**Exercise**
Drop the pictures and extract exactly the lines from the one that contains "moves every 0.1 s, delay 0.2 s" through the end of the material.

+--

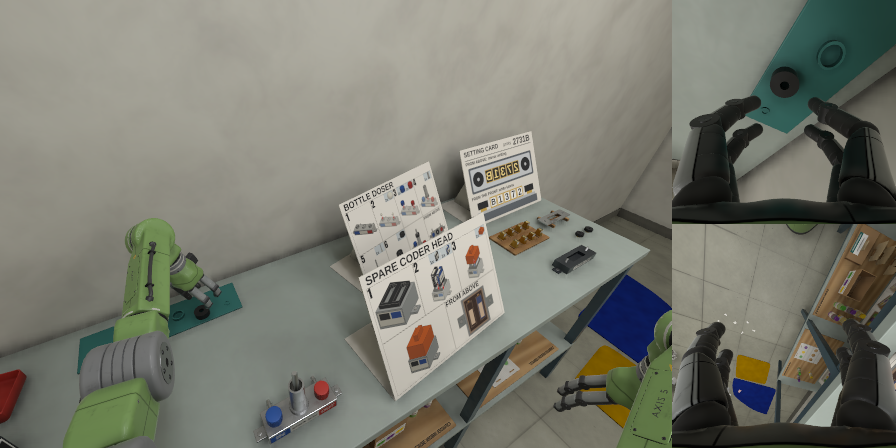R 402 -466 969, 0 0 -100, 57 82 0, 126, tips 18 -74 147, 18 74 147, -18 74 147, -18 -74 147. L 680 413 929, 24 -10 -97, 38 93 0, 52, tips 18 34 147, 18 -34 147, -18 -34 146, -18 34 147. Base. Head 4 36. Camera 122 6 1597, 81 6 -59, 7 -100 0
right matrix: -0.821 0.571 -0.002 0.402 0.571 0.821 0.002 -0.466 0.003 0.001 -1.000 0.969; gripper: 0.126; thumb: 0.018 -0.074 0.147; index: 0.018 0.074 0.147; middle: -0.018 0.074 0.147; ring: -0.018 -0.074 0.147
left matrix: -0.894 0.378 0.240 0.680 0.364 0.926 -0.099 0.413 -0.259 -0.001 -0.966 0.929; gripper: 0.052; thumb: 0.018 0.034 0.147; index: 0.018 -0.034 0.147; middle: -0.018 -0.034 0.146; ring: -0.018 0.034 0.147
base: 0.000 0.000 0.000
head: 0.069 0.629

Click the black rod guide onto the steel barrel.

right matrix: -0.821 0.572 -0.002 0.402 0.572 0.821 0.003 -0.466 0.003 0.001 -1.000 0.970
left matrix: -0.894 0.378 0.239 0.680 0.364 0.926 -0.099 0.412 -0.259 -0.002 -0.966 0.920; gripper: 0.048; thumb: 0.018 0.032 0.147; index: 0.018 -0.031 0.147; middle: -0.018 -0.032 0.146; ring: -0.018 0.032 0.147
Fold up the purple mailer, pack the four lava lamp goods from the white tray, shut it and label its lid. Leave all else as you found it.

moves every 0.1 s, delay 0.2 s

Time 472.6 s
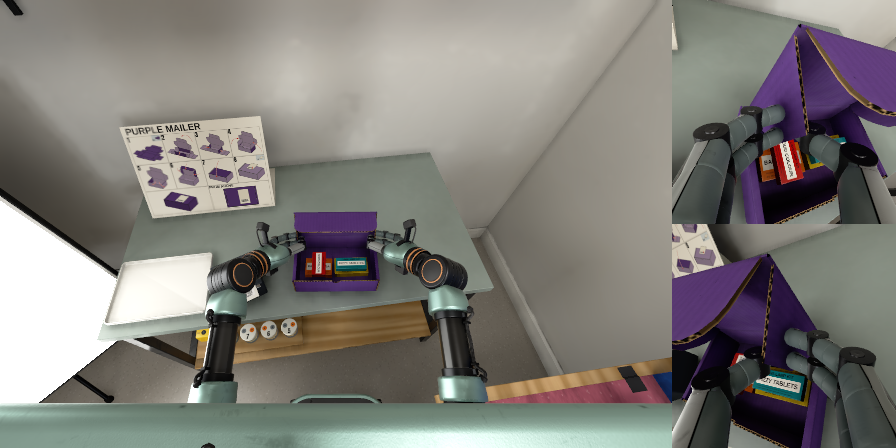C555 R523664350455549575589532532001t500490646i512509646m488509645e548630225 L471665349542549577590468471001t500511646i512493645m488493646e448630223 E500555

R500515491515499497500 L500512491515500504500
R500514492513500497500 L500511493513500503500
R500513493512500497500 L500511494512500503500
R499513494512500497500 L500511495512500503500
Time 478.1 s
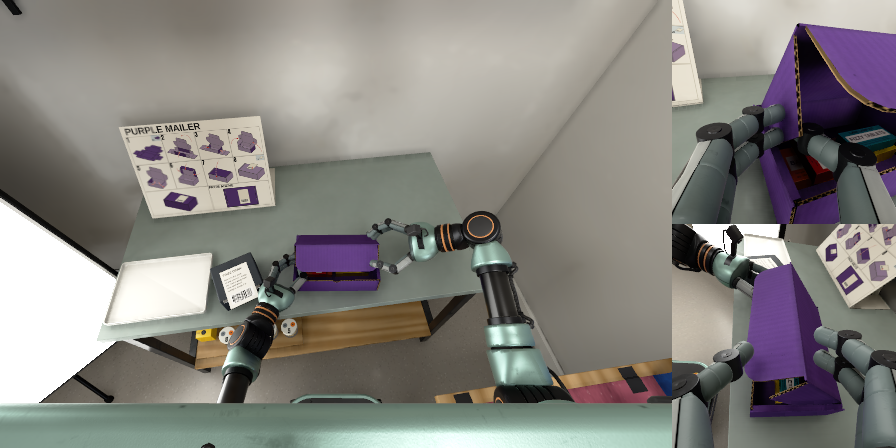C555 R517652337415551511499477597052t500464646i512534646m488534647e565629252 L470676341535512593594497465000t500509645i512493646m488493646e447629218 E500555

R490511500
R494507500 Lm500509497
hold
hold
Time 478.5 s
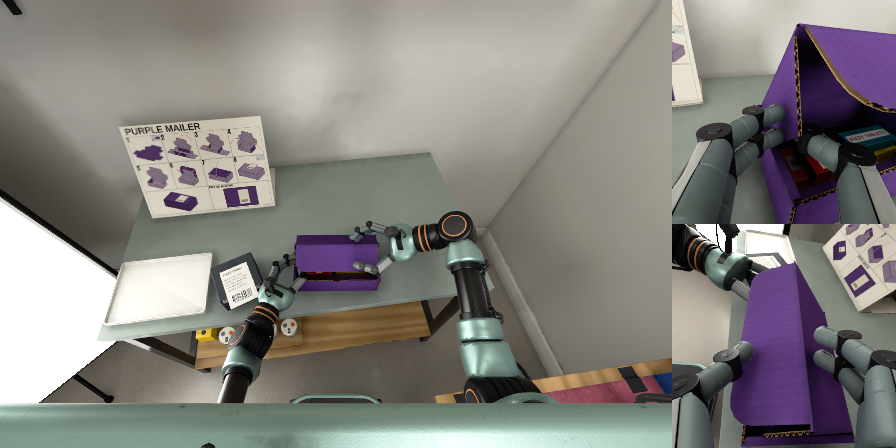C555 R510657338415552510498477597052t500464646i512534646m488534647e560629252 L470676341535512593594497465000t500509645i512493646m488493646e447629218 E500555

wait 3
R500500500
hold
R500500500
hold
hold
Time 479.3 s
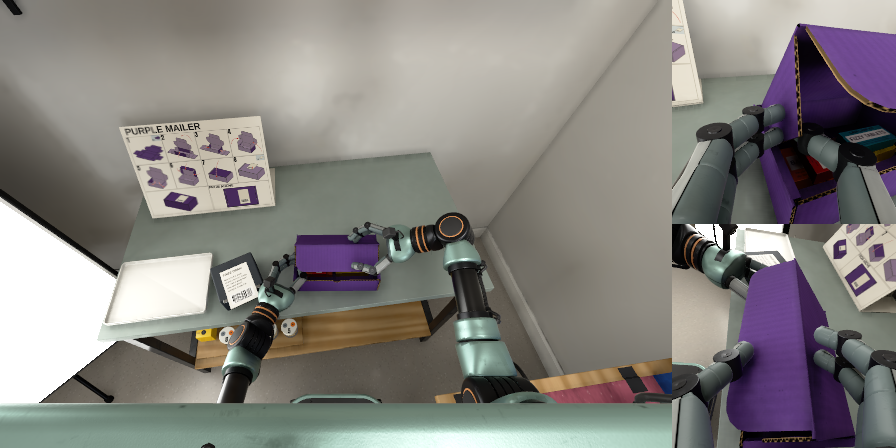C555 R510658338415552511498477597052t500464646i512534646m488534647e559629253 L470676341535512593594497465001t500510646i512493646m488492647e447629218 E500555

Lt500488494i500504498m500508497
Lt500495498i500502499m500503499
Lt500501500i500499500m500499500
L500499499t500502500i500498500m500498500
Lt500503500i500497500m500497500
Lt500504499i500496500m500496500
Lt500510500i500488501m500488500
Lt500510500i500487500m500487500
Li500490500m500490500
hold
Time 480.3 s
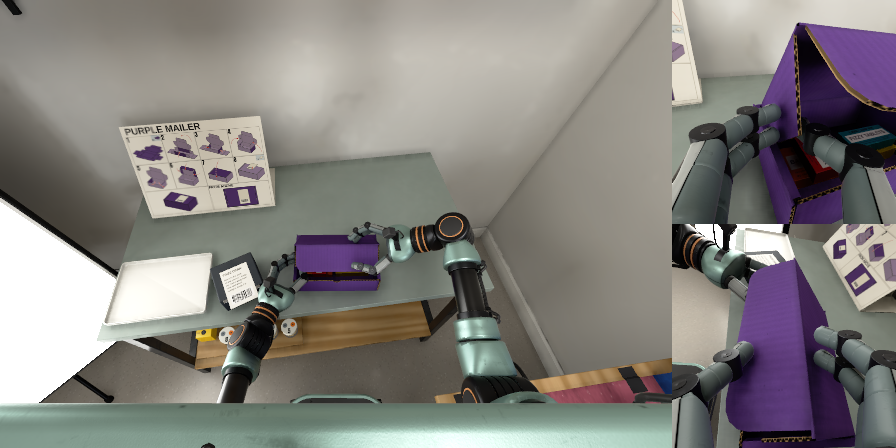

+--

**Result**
moves every 0.1 s, delay 0.2 s

Time 472.6 s
C555 R523664350455549575589532532001t500490646i512509646m488509645e548630225 L471665349542549577590468471001t500511646i512493645m488493646e448630223 E500555

R500515491515499497500 L500512491515500504500
R500514492513500497500 L500511493513500503500
R500513493512500497500 L500511494512500503500
R499513494512500497500 L500511495512500503500
Time 478.1 s
C555 R517652337415551511499477597052t500464646i512534646m488534647e565629252 L470676341535512593594497465000t500509645i512493646m488493646e447629218 E500555

R490511500
R494507500 Lm500509497
hold
hold
Time 478.5 s
C555 R510657338415552510498477597052t500464646i512534646m488534647e560629252 L470676341535512593594497465000t500509645i512493646m488493646e447629218 E500555

wait 3
R500500500
hold
R500500500
hold
hold
Time 479.3 s
C555 R510658338415552511498477597052t500464646i512534646m488534647e559629253 L470676341535512593594497465001t500510646i512493646m488492647e447629218 E500555

Lt500488494i500504498m500508497
Lt500495498i500502499m500503499
Lt500501500i500499500m500499500
L500499499t500502500i500498500m500498500
Lt500503500i500497500m500497500
Lt500504499i500496500m500496500
Lt500510500i500488501m500488500
Lt500510500i500487500m500487500
Li500490500m500490500
hold
Time 480.3 s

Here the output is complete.